Ormonde Stakes
- Class: Group 3
- Location: Chester Racecourse Chester, England
- Inaugurated: 1936
- Race type: Flat / Thoroughbred
- Sponsor: Ladbrokes
- Website: Chester

Race information
- Distance: 1m 5f 84y (2,692m)
- Surface: Turf
- Track: Left-handed
- Qualification: Four-years-old and up
- Weight: 9 st 2 lb Allowances 3 lb for fillies and mares Penalties 7 lb for Group 1 winners * 5 lb for Group 2 winners * 3 lb for Group 3 winners * * since 31 August last year
- Purse: £140,000 (2024) 1st: £79,394

= Ormonde Stakes =

Flat horse race in Britain

The Ormonde Stakes is a Group 3 flat horse race in Great Britain open to horses aged four years or older. It is run over a distance of 1 mile, 5 furlongs and 84 yards (2944 yd) at Chester in May.

==History==
The event is named after Ormonde, a famous racehorse foaled at Eaton Hall in Cheshire. The original version was a 5-furlong race for two-year-olds.

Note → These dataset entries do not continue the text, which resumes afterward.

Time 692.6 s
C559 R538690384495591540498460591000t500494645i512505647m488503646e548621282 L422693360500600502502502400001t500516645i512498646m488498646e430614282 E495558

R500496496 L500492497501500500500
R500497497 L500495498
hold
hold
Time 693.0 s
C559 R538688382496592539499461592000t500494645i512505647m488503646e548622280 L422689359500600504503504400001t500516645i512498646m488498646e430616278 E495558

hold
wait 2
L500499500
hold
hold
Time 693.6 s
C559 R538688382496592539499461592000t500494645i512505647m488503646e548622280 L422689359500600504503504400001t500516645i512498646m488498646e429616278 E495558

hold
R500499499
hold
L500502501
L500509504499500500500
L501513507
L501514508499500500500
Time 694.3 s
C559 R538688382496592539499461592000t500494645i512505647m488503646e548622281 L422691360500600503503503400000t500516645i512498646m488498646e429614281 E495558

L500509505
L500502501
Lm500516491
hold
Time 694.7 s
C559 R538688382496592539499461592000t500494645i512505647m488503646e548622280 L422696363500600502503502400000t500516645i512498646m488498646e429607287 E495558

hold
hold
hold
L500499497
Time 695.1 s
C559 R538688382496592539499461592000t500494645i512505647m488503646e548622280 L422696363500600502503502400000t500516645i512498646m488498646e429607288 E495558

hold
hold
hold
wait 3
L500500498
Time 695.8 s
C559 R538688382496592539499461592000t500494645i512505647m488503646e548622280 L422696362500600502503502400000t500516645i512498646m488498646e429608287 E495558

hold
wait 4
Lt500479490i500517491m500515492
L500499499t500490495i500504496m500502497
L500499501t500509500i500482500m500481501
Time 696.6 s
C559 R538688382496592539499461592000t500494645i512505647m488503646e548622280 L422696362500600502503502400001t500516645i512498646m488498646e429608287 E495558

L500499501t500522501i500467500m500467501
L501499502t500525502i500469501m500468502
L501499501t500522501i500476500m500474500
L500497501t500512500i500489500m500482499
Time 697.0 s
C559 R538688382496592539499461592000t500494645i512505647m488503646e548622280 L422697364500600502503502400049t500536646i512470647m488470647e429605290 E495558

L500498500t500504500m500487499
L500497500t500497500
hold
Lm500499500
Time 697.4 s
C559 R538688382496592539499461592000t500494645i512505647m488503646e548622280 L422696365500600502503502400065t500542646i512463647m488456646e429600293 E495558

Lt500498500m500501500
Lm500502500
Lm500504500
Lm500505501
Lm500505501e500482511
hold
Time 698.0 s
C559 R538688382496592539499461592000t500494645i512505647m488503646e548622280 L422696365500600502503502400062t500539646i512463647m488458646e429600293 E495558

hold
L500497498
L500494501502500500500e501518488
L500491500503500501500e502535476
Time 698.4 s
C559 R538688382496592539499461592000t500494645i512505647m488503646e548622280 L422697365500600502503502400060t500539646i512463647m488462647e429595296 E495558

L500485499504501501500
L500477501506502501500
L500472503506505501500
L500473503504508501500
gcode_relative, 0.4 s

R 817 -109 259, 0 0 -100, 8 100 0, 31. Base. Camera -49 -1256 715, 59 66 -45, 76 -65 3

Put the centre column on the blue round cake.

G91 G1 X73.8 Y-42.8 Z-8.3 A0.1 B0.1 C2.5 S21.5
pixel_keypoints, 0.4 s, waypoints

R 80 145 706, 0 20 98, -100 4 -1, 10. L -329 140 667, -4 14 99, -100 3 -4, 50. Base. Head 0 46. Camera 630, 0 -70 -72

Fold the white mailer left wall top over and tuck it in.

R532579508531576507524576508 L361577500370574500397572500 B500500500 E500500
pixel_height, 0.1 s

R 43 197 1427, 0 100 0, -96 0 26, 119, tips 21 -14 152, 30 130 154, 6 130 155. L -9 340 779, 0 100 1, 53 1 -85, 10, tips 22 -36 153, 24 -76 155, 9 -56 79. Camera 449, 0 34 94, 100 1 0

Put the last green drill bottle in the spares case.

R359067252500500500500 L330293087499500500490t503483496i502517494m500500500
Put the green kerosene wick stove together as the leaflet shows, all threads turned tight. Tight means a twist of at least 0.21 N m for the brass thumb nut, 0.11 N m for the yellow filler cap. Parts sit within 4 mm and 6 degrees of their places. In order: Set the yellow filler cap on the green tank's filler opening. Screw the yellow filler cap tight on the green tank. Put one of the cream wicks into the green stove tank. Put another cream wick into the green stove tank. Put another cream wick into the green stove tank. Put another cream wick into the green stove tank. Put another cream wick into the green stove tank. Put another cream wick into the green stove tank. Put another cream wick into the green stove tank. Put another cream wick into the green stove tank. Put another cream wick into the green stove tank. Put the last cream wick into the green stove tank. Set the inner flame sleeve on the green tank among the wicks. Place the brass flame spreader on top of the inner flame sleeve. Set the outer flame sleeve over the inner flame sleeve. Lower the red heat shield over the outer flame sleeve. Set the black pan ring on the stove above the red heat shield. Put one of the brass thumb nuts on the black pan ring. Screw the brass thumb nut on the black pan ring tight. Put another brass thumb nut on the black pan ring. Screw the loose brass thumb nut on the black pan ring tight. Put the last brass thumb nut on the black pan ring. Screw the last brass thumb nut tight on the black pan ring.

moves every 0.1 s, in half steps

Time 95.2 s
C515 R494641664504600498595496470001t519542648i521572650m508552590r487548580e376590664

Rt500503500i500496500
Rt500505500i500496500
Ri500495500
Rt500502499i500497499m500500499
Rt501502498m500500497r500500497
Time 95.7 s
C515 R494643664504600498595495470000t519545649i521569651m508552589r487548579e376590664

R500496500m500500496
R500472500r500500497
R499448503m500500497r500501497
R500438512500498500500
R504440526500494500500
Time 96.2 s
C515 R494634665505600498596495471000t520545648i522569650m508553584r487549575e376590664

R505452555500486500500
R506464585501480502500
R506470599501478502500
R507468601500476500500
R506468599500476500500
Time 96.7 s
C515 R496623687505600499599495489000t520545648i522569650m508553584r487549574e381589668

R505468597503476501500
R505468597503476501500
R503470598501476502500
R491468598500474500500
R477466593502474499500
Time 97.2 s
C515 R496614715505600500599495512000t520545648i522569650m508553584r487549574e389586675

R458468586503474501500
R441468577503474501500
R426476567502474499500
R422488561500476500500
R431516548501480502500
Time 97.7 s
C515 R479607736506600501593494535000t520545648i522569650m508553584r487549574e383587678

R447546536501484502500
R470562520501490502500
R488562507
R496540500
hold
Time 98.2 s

The present Ormonde Stakes was established in 1936. It was initially open to horses aged three or older, and contested over 1 mile, 5 furlongs and 75 yards. The first running was won by Quashed.

The race was confined to three-year-olds and cut to 1 mile, 2 furlongs and 10 yards in 1955. Its previous distance was restored in 1958, and from this point it was restricted to older horses. It was extended by several yards in 1970.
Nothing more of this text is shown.